As it turns out, the equations for magnetic fields and forces that I was hoping to plot in Mathematica are too complicated for Mathematica to handle. I am unsure whether this drawback just applies to my Student version of Mathematica, or if my personal computer is to blame. However, I took a slight deviation to begin my studies with a simpler equation to model, the equation for the magnetic force between two plates of some finite area, given by:

(1)   \begin{equation*} F_{B}=\frac{B^{2}A}{2\mu_{0}} \end{equation*}

where B is the magnetic flux density (magnetic field strength) at a given distance above the bottom magnet, A is the common area between the two plates, and \mu_{0} is the permeability of free space.

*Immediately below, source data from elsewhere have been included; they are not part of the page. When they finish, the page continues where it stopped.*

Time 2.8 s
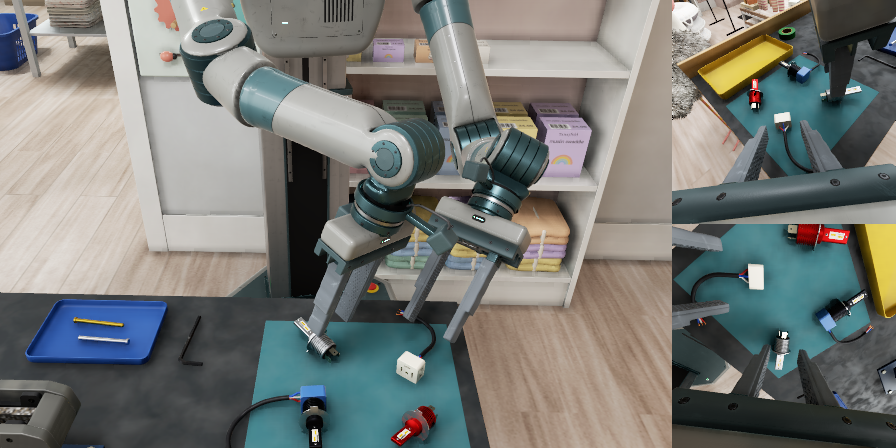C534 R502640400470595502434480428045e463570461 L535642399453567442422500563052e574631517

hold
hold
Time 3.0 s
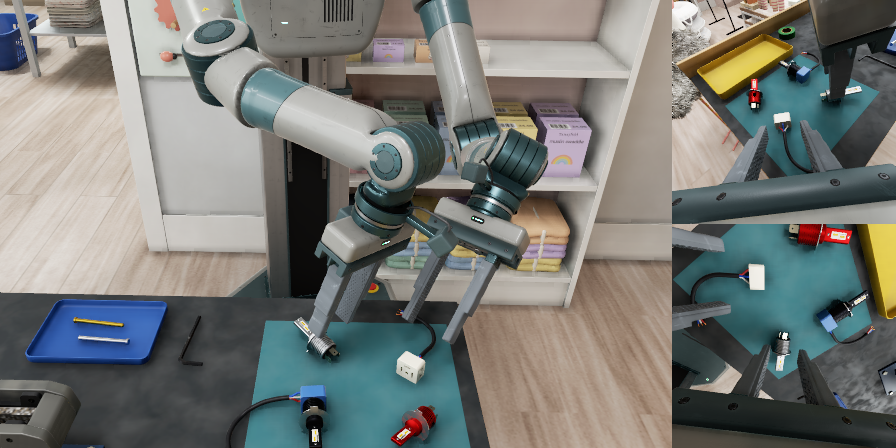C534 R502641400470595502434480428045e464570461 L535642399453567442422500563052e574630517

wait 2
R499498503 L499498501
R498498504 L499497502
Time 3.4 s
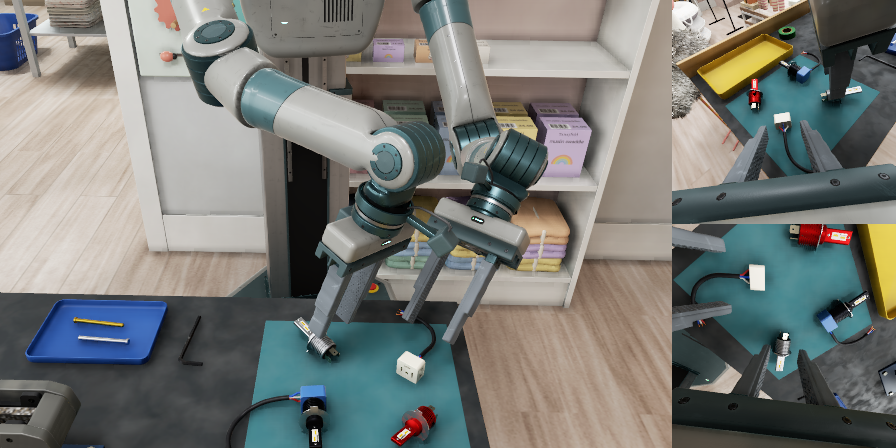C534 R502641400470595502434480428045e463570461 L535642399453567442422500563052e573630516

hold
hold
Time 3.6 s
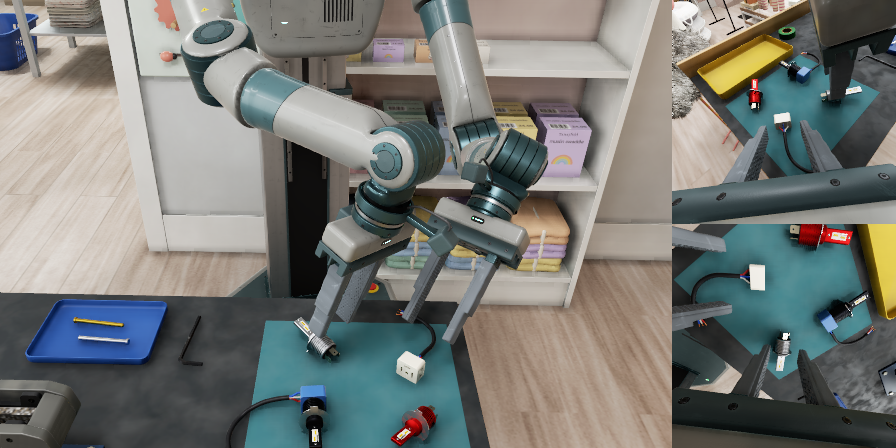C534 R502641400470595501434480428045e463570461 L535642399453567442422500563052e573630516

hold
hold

In order to easily visualize this effect, I generalized the magnetic flux density by replacing it with a constant multiple times the inverse of distance cubed (which is the relationship between magnetic field strength and distance), producing the following graph in Mathematica:

Clearly, the force falls off extremely quickly with respect to distance, so I am expecting my other graphs to have a range of many fractions of a meter. This outcome is exactly as I would expect (ignoring any fringing effects near the edges), since the magnetic force between the two magnets decreases rapidly with distance; in my future calculations, I will expect the force on the top magnet to increase as the two get closer together, and decrease as the magnets separate, hopefully leading to a steady distance between the two over time. As soon as I can get Mathematica to accept my more complicated equations and graphs, I will post them.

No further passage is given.